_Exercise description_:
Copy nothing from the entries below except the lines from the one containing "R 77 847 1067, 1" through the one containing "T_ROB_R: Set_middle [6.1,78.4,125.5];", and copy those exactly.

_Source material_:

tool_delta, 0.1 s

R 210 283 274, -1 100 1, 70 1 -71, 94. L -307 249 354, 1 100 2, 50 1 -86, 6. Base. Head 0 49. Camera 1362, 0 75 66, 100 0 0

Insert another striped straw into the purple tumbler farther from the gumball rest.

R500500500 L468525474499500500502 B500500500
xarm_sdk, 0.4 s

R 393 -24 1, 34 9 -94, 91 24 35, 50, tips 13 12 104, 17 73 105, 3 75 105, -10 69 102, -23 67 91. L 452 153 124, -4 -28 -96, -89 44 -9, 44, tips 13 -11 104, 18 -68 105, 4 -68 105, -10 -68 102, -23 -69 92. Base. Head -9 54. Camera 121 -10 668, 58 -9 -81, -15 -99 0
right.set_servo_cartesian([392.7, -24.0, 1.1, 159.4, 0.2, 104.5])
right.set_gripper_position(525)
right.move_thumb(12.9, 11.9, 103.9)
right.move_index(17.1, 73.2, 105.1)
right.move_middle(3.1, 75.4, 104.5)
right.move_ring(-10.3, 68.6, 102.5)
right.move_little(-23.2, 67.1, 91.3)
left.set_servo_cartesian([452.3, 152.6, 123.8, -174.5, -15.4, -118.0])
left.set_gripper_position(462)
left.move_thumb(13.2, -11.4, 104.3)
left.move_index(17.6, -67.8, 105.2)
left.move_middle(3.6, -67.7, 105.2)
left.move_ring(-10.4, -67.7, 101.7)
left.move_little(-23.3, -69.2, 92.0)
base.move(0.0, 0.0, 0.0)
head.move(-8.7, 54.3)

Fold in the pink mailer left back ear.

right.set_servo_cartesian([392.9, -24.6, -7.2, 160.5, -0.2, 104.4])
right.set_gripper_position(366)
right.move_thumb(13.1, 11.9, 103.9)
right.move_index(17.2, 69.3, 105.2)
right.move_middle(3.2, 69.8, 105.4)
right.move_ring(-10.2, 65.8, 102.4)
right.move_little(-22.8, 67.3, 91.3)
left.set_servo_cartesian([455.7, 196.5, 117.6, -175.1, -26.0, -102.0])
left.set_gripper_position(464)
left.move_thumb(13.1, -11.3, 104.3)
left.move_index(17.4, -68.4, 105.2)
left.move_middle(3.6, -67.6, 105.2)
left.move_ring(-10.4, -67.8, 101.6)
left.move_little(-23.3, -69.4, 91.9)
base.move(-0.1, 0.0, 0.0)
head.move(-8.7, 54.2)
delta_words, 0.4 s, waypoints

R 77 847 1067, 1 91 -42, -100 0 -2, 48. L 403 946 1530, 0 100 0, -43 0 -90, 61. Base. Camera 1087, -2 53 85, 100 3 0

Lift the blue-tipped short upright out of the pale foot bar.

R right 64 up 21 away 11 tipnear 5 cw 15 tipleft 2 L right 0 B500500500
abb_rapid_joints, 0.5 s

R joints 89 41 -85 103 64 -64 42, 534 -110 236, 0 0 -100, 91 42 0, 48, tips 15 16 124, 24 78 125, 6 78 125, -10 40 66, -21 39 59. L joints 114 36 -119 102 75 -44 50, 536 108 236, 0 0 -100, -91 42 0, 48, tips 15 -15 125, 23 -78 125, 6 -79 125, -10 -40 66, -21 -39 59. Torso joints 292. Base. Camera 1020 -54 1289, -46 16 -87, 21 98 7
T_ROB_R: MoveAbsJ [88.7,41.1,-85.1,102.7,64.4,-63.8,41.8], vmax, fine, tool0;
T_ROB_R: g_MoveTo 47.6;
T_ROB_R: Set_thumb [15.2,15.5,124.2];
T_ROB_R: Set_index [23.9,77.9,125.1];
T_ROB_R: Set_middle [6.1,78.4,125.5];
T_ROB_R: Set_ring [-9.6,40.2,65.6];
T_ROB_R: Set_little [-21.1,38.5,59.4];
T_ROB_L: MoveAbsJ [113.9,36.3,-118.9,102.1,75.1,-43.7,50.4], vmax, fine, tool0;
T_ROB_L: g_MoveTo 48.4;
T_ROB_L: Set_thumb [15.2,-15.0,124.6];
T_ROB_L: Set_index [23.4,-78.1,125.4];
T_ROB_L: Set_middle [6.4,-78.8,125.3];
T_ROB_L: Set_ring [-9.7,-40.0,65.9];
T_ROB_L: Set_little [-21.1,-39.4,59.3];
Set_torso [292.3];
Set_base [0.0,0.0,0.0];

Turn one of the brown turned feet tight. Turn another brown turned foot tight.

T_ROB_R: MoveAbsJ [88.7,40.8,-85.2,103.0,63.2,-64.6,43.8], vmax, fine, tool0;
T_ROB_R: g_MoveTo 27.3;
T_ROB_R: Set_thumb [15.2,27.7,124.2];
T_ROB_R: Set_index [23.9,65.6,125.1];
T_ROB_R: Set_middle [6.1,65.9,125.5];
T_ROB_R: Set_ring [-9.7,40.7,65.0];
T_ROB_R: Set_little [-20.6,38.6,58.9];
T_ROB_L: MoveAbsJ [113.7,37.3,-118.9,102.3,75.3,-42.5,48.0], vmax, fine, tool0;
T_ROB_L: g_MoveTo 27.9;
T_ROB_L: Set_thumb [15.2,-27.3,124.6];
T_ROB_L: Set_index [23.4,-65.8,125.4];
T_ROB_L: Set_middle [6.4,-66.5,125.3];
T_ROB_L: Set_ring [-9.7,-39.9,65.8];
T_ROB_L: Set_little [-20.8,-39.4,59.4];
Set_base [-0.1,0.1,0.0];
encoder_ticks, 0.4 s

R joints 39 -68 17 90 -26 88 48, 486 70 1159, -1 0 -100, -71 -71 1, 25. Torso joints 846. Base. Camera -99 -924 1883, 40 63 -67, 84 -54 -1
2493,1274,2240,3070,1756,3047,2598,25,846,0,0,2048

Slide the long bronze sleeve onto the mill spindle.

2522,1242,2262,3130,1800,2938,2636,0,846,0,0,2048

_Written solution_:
R 77 847 1067, 1 91 -42, -100 0 -2, 48. L 403 946 1530, 0 100 0, -43 0 -90, 61. Base. Camera 1087, -2 53 85, 100 3 0

Lift the blue-tipped short upright out of the pale foot bar.

R right 64 up 21 away 11 tipnear 5 cw 15 tipleft 2 L right 0 B500500500
abb_rapid_joints, 0.5 s

R joints 89 41 -85 103 64 -64 42, 534 -110 236, 0 0 -100, 91 42 0, 48, tips 15 16 124, 24 78 125, 6 78 125, -10 40 66, -21 39 59. L joints 114 36 -119 102 75 -44 50, 536 108 236, 0 0 -100, -91 42 0, 48, tips 15 -15 125, 23 -78 125, 6 -79 125, -10 -40 66, -21 -39 59. Torso joints 292. Base. Camera 1020 -54 1289, -46 16 -87, 21 98 7
T_ROB_R: MoveAbsJ [88.7,41.1,-85.1,102.7,64.4,-63.8,41.8], vmax, fine, tool0;
T_ROB_R: g_MoveTo 47.6;
T_ROB_R: Set_thumb [15.2,15.5,124.2];
T_ROB_R: Set_index [23.9,77.9,125.1];
T_ROB_R: Set_middle [6.1,78.4,125.5];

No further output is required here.